Low-income North Carolinians often cannot afford these burdensome fees, which contribute to a cycle of poverty and incarceration. “Instead of taking them out of the criminal justice system, they’re keeping them in,” says [ACLU lawyer Christina] Becker….

In North Carolina, judges have the ability to lessen the financial burden imposed at sentencing and customarily help the elderly grandmother on a fixed income, the young student or service-member, and plenty of others facing hardship.

Judges may reduce the costs of expert witnesses, strike the penalty for failure to appear in court, waive fees at sentencing, revoke fees when a person’s default is in good faith, or convert the amount owed to a civil judgment. But it’s gotten harder.

In 2011, North Carolina’s General Assembly required “just cause” for waiving costs and a year later requested written findings in each case. Then, in 2014, legislators ordered the tracking of waivers by each individual judge (the latest report can be found here).

In 2017, the legislature prevented judges from waiving costs without first “providing notice and opportunity to be heard by all government entities directly affected”––meaning up to 615 different state and local agencies.

When the law passed in November, 2017, the change effectively ended a judge’s ability to waive court costs and fines because a local clerk couldn’t possibly notify every agency when relief was requested. But then North Carolina’s Administrative Office of the Courts took on the responsibility by mailing a monthly letter to the 615 agencies with a link to the state’s court calendar.

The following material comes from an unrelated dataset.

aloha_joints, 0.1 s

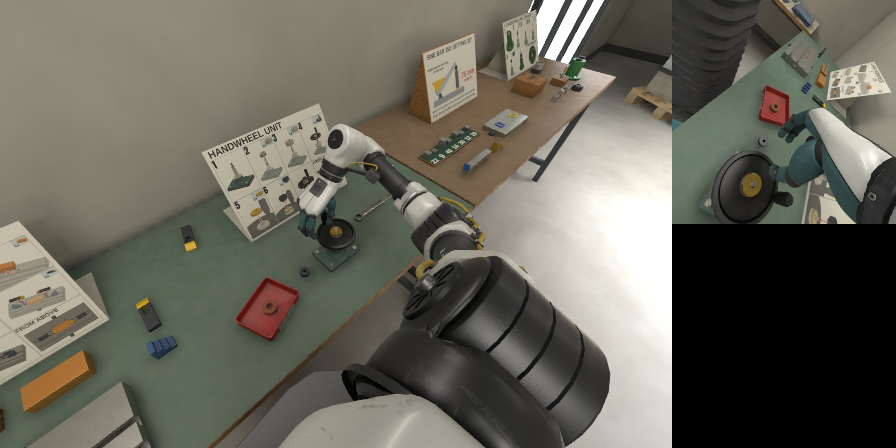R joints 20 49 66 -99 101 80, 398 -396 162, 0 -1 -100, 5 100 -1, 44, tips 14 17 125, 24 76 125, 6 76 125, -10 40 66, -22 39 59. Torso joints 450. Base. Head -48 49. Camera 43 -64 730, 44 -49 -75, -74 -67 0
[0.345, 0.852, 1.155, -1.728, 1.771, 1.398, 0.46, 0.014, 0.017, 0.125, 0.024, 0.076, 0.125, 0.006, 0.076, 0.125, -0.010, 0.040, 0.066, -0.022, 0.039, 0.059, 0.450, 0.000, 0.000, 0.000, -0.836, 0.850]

AOC’s actions are now being reviewed by Republican state legislators to determine if they comply “with the spirit of the provision.” But according to Becker at the ACLU, the law is a waste of time and energy. “The agencies are not coming to those hearings,” she says. “They don’t have the manpower. They know they’re trying to get blood from a stone.”

Let’s hope stories like this one and Killian’s — as well as events like today’s conference at NC Central on the criminalization of poverty — start to make a difference with state lawmakers on this vitally important issue.